Enterprise Architects in ANZ financial services have a finite window in which defensive architectural decisions are disproportionately valuable, before AI-accelerated offensive capability fully diffuses and the asymmetry that currently exists between well-resourced defenders and the broader threat landscape narrows.

The work is not exotic. Compressing recovery time, hardening identity, building genuine integrity assurance into the restore path, and ensuring recovery paths are genuinely independent of production paths: CPS 230 already asks for most of this. What the current threat model changes is the urgency and the tolerance maths.

The conversation worth having with the board is not whether the organisation is AI-threat ready. That question is malformed and no one can answer it credibly. The right question is: given what we now know about how fast an exploit window can close, are the tolerance numbers attested to last cycle still the right ones, and if not, what changes in the architecture before the next attestation?

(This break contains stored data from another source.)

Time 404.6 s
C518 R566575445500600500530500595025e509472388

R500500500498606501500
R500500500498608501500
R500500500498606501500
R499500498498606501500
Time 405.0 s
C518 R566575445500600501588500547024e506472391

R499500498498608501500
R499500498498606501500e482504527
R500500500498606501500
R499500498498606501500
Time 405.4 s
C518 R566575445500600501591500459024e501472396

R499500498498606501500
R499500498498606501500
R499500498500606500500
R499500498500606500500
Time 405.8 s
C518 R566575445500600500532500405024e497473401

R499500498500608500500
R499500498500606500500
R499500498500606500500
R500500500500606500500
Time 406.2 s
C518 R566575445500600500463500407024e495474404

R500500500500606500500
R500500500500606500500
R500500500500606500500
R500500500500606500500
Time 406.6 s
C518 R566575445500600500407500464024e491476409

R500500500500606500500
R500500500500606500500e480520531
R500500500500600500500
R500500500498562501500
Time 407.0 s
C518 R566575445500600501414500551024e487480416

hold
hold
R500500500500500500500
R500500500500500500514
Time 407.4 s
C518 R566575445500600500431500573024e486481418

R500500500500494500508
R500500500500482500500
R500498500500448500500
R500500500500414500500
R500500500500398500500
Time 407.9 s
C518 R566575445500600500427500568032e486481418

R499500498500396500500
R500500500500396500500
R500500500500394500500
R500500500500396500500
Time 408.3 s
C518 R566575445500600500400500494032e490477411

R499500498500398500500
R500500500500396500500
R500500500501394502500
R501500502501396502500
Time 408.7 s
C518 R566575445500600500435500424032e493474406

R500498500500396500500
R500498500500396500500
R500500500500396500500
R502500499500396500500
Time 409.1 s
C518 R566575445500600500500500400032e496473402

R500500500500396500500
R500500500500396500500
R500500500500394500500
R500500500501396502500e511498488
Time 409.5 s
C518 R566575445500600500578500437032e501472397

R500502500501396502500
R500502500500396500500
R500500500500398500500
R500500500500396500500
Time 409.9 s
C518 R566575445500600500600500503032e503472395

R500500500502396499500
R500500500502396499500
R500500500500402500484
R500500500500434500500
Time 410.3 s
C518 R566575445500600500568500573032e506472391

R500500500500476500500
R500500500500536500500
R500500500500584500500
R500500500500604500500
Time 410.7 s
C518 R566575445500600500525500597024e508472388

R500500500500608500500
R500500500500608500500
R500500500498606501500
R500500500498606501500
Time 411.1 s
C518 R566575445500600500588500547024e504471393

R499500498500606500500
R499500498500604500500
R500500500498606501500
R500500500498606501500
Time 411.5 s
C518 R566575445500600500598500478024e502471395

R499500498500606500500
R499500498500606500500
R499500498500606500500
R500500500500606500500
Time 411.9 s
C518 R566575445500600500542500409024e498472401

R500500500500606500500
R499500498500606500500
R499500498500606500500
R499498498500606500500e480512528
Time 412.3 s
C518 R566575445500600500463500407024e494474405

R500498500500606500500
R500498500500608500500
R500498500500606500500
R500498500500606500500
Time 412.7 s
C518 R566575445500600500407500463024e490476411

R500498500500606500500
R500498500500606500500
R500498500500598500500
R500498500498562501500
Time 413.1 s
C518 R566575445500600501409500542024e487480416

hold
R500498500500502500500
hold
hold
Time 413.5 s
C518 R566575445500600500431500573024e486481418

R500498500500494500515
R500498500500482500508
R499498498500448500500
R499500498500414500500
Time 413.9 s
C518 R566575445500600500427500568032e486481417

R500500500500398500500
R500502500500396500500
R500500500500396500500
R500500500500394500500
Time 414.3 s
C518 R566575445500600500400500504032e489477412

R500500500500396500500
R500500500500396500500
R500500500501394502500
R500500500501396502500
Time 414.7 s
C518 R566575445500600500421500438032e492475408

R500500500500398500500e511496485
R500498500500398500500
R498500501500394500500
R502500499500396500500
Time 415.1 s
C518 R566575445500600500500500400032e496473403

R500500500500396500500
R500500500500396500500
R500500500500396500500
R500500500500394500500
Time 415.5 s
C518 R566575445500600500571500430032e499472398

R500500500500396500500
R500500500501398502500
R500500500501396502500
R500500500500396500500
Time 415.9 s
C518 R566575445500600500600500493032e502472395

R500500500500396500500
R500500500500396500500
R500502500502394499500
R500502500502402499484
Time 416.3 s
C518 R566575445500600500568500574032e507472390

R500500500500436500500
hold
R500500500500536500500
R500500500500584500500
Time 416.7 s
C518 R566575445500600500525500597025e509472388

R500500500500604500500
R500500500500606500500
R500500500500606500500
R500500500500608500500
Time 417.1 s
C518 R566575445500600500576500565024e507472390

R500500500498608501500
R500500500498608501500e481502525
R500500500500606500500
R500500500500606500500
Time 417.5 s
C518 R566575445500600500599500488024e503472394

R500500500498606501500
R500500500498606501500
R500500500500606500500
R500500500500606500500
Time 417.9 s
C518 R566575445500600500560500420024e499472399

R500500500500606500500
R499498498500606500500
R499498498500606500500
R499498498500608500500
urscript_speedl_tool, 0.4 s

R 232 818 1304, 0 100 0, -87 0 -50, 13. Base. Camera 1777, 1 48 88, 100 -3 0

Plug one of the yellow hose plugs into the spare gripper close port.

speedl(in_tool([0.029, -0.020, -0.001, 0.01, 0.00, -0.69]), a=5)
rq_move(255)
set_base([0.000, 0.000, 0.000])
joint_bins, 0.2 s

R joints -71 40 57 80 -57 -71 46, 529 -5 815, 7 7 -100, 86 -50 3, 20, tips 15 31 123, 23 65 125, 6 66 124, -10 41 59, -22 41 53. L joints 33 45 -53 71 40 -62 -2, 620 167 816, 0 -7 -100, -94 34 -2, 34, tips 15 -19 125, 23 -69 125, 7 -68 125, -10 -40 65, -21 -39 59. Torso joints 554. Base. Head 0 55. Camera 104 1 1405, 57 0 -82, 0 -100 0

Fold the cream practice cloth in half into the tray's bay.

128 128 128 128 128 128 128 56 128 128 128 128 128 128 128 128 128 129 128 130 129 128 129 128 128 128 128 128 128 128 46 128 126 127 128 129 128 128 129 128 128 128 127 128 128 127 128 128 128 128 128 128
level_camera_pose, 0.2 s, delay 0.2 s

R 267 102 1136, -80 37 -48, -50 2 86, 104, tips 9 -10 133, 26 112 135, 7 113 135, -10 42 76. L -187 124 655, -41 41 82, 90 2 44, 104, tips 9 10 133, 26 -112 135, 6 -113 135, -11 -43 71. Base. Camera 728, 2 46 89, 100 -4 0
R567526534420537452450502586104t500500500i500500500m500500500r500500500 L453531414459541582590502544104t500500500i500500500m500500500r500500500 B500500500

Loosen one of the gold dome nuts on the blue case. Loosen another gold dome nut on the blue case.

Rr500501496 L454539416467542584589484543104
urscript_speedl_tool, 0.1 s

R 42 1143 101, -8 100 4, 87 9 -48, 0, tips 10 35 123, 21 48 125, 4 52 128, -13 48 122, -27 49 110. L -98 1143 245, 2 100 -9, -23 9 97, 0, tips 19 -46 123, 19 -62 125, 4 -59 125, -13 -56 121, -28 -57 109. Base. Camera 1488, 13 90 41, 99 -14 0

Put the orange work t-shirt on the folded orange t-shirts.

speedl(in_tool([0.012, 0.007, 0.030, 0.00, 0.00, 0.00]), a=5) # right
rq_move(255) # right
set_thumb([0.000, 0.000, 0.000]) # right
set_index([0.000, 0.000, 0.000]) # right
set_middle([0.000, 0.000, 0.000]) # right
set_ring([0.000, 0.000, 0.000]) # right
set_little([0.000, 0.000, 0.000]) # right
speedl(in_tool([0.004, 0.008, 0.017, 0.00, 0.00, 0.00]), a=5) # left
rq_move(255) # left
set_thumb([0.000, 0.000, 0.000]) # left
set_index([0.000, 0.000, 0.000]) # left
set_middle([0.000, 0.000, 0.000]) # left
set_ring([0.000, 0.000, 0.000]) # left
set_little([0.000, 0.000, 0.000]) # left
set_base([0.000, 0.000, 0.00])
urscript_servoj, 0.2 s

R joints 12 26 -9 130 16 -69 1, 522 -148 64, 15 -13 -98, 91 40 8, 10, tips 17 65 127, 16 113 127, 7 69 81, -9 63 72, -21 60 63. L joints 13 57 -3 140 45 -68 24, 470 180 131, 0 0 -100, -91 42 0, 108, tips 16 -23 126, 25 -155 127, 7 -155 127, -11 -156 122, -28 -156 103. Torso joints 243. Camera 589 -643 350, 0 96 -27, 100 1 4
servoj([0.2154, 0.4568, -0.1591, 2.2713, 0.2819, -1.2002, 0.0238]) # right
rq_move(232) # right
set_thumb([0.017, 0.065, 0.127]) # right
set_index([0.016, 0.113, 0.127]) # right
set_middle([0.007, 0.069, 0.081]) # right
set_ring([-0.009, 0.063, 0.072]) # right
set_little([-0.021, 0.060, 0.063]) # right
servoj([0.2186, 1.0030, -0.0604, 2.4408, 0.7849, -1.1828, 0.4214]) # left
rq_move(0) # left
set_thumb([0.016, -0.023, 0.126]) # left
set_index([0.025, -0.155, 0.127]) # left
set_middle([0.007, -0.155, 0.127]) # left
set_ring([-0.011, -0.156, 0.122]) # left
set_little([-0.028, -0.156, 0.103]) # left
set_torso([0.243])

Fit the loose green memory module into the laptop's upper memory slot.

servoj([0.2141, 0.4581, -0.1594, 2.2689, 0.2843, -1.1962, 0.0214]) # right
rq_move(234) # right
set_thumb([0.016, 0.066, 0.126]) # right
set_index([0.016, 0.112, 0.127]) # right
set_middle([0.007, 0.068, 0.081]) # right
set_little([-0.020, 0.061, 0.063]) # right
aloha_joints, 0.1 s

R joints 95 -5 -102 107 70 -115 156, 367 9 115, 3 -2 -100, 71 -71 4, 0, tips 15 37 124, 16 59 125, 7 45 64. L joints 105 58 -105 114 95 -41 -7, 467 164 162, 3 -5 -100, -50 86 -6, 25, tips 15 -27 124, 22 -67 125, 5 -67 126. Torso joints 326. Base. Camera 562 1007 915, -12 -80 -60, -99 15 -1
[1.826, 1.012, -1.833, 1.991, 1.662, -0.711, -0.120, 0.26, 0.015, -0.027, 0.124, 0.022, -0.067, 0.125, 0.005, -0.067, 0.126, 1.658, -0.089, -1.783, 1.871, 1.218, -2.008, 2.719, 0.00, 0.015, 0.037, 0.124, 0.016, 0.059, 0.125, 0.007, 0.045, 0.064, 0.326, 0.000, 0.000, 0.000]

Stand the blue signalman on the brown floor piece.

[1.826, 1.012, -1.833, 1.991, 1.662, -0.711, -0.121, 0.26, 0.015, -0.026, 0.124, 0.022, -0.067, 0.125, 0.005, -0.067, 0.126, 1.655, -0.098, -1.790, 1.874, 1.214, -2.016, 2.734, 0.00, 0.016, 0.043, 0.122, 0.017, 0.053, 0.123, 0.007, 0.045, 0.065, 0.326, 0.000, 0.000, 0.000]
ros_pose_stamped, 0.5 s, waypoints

That is a question only the Enterprise Architect can credibly lead.

Contributed by

Niraj Naida
Niraj Naidu

Senior Manager, Sales Engineering ANZ, Rubrik

Niraj brings over 24 years in IT to building and scaling  teams and Enterprise Architecture practices across the full technology lifecycle. He has a proven track record in architecture roadmapping, policy development and standards alignment; lifting client satisfaction while lowering organisational risk and in translating strategy into solutions that add real value and stability. Today his focus is cyber security and resilience, helping organisations protect their data and recover fast when attacks get through. A technologist, leader and strategist, he helps customers improve growth, scale and technology alignment so they can realise the full value of their current and future investments.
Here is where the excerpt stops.